Sunday, May 27, 2007

Buechner on Science

From Beyond Words by Frederick Buechner:

"Science is the investigation of the physical universe and its ways, and consists largely of weighing, measuring, and putting things in test tubes. To assume that this kind of investigation can unearth solutions to all our problems is a form of religious faith whose bankruptcy has only in recent years started to become apparent.
There is a tendency in many people to suspect that anything that can't be weighed, measured, or put in a test tube is either not real or not worth talking about.
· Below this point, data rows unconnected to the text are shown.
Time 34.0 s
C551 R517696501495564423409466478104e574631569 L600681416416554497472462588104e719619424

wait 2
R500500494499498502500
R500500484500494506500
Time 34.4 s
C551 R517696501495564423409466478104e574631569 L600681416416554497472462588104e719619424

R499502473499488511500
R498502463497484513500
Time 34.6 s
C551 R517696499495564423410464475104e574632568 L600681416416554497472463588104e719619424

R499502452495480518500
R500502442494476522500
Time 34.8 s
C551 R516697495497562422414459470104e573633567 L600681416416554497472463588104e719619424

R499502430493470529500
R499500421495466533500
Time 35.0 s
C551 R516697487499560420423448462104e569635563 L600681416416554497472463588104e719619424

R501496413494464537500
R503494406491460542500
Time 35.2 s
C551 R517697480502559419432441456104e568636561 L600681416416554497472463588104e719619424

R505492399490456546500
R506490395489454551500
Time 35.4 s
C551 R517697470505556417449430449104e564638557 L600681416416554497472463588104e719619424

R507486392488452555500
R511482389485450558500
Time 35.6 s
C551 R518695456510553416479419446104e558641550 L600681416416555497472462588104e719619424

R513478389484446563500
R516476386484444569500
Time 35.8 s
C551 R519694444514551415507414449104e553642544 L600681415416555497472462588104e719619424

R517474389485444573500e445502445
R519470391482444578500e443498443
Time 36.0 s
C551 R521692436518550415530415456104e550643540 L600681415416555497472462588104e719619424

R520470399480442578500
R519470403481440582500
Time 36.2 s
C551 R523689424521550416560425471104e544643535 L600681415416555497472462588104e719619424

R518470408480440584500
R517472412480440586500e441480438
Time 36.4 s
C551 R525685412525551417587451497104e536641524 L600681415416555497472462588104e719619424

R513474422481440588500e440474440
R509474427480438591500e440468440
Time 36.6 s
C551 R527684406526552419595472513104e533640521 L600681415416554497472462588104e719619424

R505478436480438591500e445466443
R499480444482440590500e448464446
That is like a blind person's suspecting that anything that can't be smelled, tasted, touched, or heard is probably a figment of the imagination.
A scientist's views on such subjects as God, morality, and life after death are apt to be about as enlightening as a theologian's views on the structure of the atom or the cause and cure of the common cold.
The conflict between science and religion, which reached its peak toward the end of the nineteenth century, is like the conflict between a podiatrist and a poet. One says that Susie Smith has fallen arches. The other says she walks in beauty like the night. In his own way each is speaking the truth. What is at issue is the kind of truth you're after."
I think much the same could be said of perceived conflict between the Genesis stories of creation and evolution. The trick is to know what kind of truth you're after. By the same logic, those who try to prove the truth of the Genesis accounts by scientific standards do an extreme disservice to the book of Genesis and the Creator it reveals.